Oil isn’t the only energy source whose industry has been on the skids lately. Stock prices of a number of solar industries started 2016 off in dismal form, with one solar stock index plummeting 16 percent in the first two weeks of January. Those woes continued last week as the stock price of America’s biggest solar company hit its lowest level since March 2013. As Richard Martin writes for the MIT Technology Review, investors are clearly concerned about the heavy reliance the American solar industry has on support from subsidies:
This week shares of U.S. solar leader SolarCity tumbled to a new low, while several other solar companies also took a pounding. Last month Nevada introduced sharp cutbacks in its program for net metering—the fees paid to homeowners with rooftop solar installations for excess power they send back to the grid. California and Hawaii, two of the biggest solar markets, have introduced changes to their net metering schemes as well. Across the country, as many as 20 other states are considering such changes, which would dramatically alter the economics of rooftop solar.
The uncertainty has cast the solar providers’ business models into doubt. Without net metering payments, residential solar “makes no financial sense for a consumer,” SolarCity CEO Lyndon Rive recently admitted to the New York Times. […]
Without subsidies, the [solar] picture looks a lot bleaker. If each state added a $50 per month fixed charge to solar owners’ bills—a change that many big utilities are fighting for—solar would be at grid parity in only two states. Critics of government subsidies for renewable energy have called the solar boom “an artifical market” that will evaporate the minute government handouts dry up.
This isn’t a controversial opinion, either. Solar companies themselves fight tooth and nail for extensions of the tax credits that have allowed them to gain traction in certain markets because they know that their industry isn’t capable of competing with other energy options on its own merit.

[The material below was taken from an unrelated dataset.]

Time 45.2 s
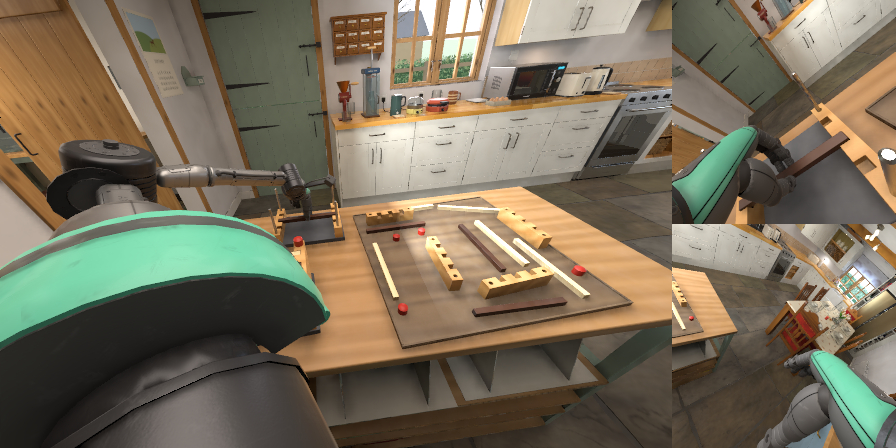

Martin thinks the future is still bright for U.S. solar, but people have been saying that for decades. Our current method of incentivizing renewable energy—following Germany’s lead and subsidizing the current generation of wind and solar technologies on offer—carries with it an important opportunity cost (on top of the more tangible cost taxpayers end up paying): valuable government dollars and political capital, two commodities environmentalists have to know are awfully scarce, are being diverted away from the research and development of breakthroughs capable of muscling out dirtier alternatives without being propped up.